I have this a Dataframe with 200.000 rows that looks like this:
import pandas as pd
inp = [{'guess':173, 'start_date':'2004-05-06', 'end_date':'2004-05-06'}, {'guess':173, 'start_date':'2018-07-06', 'end_date':'2018-07-05'},
{'guess':347, 'start_date':'2011-05-30', 'end_date':'2018-10-09'}, {'guess':347, 'start_date':'2011-10-27 ', 'end_date':'2099-01-01'},
{'guess':347, 'start_date':'2015-12-29', 'end_date':'2099-01-01'},{'guess':347, 'start_date':'2016-01-05', 'end_date':'2099-01-01'},
{'guess':347, 'start_date':'2018-11-02', 'end_date':'2099-01-01'}]
df = pd.DataFrame(inp)
df.head()
Now I want to iterate over the rows of this frame.
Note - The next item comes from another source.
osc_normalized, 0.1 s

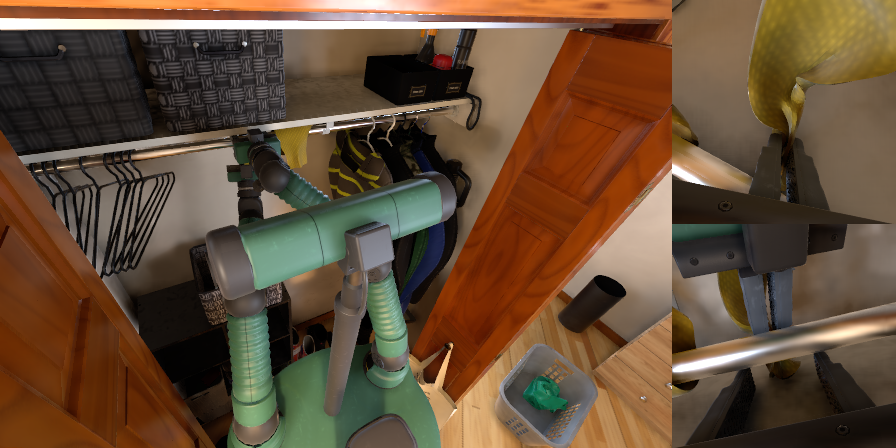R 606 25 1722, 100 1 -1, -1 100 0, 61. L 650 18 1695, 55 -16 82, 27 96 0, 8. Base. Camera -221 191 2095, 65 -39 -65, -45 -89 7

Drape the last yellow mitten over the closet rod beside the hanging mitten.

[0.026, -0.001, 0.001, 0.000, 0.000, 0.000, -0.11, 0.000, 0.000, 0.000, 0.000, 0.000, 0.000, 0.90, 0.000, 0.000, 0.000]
First off all i want to check if there are other guess with the same ID, in that case, i want identify how many of products the guess have active at the time it buy the product.
The output what i am looking for is:
Output:
Guess start_date end_date Counter
0 1734 2004-05-06 2018-05-05 0
1 1734 2018-07-06 2099-01-01 0 it is 0 because when he buy the 2 item, the first is deleted
2 3470 2011-05-30 2018-10-09 0
3 3470 2011-10-27 2099-01-01 1
4 3470 2015-12-29 2099-01-01 2
5 3470 2016-01-05 2099-01-01 3
6 3470 2018-11-02 2099-01-01 3 it happend the same in line 1
I have been trying with "iterrows()" but it is too big for it.